The ladies in the street oohed and aahed to see Erzsebet looking so lovely, and murmured their approval. The moment they arrived at court and were presented at the ball, Erzsebet was the talk of the evening, or at least among the top subjects. Also being hotly discussed was the Church of England and the rebellion which sought to restore Catholicism.  She was introduced to the royal family itself, and so many other people she could not remember all their names. She watched the dancing for a bit until she was confident the steps were just like what she had learned in her training. If only she had paid closer attention. But the wine was flowing and no one seemed to care if she fumbled a little, since she was also so young.

Erzsebet had had a glass of wine once or twice before their court visit, so that she would seem to be mature and not wrinkle her nose at its taste. But she had never had free access to its pleasures. Over and over she visited the wine table, and the hosts took care not to fill her glass too full, since she was so young. She did find that it loosened her tongue and she had to take care not to appear too forward with the wrong people.

During a break she asked her mother, “Who am I supposed to marry? You showed me some pictures. Are those men here?”
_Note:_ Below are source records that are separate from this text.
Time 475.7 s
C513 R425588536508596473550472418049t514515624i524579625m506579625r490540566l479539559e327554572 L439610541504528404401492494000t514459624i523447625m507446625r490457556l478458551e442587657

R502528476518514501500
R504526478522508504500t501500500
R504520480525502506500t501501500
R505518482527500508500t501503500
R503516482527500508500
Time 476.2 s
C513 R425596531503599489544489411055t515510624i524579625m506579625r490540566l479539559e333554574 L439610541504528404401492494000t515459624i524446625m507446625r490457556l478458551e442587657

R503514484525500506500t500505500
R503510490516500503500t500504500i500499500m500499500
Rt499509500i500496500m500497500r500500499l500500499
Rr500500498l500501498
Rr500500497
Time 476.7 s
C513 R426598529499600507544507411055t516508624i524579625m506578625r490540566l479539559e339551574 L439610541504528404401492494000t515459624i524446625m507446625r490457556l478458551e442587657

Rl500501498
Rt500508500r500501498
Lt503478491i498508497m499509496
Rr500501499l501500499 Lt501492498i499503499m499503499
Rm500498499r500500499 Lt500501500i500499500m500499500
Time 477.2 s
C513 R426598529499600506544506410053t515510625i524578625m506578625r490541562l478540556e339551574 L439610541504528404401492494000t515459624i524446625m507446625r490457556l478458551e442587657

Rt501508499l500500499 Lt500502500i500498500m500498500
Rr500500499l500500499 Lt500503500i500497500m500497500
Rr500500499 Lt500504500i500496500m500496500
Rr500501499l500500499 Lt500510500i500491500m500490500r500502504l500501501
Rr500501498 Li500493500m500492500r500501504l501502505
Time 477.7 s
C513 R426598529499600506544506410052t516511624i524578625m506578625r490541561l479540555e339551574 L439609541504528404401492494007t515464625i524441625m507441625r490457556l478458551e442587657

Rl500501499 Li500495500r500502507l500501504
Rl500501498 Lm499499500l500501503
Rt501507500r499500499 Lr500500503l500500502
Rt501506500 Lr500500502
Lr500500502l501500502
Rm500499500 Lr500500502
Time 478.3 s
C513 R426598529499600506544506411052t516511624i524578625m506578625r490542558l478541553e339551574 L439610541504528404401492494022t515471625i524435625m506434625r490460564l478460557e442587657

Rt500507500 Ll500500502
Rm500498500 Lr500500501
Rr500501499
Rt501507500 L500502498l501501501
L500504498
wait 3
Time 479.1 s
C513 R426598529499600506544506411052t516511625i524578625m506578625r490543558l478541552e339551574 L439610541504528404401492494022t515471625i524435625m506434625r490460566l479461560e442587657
Her mother tried to point out the men she wanted to introduce her to, from the little portraits she had seen at home.

“There is a fine prospect.” A prince from Germany.

Erzsebet wrinkled her nose. “He has red hair.” She thought men with red hair looked juvenile.

“Then what about that one? He is only a barrister here in London but very wealthy. Some say he works for all the royalty.”

“He’s so old!” Whispered Erzsebet. “I can see hair growing out of his ears from here.”

“If he’s old then he would die sooner,” teased Anna. “And you would inherit his estate, providing you gave him a son. Really your son would inherit it, but you would have control of it until he grew up.”

“Really mother! Such an old man. And how you talk!”

“The Count from our home country of Hungary then. He has a fine estate in Budapest and is still quite attractive. He is a bit older than you are as well.” Erzsebet, with all of her 12 years, was not so sure. “He has fine features, my dear, and as you grow up you will appreciate that. His stability and experience make him a worthy catch. Just think, you could be entertaining heads of state at balls just like this one in your own castle.”

It did sound exciting, she thought. But would she have to make babies with him? She had lain with the stable boy the one time, but could not imagine doing that often, or with any of these men for that matter. She pushed those thoughts to the back of her mind as the Count walked over to her mother. Kissing her hand and running his hand up her arm, he made Anna blush and giggle like a girl. “You look ravishing, my dear Anna. But who is this charming young creature with you?”